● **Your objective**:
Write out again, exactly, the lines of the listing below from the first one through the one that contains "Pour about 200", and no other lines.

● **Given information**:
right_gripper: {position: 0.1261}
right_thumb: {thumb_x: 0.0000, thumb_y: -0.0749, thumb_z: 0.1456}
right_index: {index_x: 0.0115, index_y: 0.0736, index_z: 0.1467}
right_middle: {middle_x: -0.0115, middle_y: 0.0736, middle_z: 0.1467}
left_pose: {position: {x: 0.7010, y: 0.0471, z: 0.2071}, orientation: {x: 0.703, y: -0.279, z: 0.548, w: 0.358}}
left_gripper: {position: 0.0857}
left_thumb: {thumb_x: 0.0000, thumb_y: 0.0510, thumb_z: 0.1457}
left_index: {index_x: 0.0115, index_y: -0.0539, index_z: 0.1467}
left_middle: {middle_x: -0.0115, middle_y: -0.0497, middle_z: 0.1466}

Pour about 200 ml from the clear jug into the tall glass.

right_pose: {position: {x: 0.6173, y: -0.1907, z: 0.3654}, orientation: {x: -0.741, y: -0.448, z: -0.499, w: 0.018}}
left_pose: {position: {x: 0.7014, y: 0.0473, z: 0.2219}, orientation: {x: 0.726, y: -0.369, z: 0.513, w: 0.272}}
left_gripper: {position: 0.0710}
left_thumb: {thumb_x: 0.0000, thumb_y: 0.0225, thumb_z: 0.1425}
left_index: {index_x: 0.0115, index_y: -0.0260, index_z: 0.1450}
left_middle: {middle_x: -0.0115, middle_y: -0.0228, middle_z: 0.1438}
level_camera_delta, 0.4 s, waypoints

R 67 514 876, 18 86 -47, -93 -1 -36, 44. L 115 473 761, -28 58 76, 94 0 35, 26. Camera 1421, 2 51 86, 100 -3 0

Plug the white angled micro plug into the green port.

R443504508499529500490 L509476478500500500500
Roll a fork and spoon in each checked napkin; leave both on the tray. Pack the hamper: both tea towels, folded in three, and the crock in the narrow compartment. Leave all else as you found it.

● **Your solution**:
right_gripper: {position: 0.1261}
right_thumb: {thumb_x: 0.0000, thumb_y: -0.0749, thumb_z: 0.1456}
right_index: {index_x: 0.0115, index_y: 0.0736, index_z: 0.1467}
right_middle: {middle_x: -0.0115, middle_y: 0.0736, middle_z: 0.1467}
left_pose: {position: {x: 0.7010, y: 0.0471, z: 0.2071}, orientation: {x: 0.703, y: -0.279, z: 0.548, w: 0.358}}
left_gripper: {position: 0.0857}
left_thumb: {thumb_x: 0.0000, thumb_y: 0.0510, thumb_z: 0.1457}
left_index: {index_x: 0.0115, index_y: -0.0539, index_z: 0.1467}
left_middle: {middle_x: -0.0115, middle_y: -0.0497, middle_z: 0.1466}

Pour about 200 ml from the clear jug into the tall glass.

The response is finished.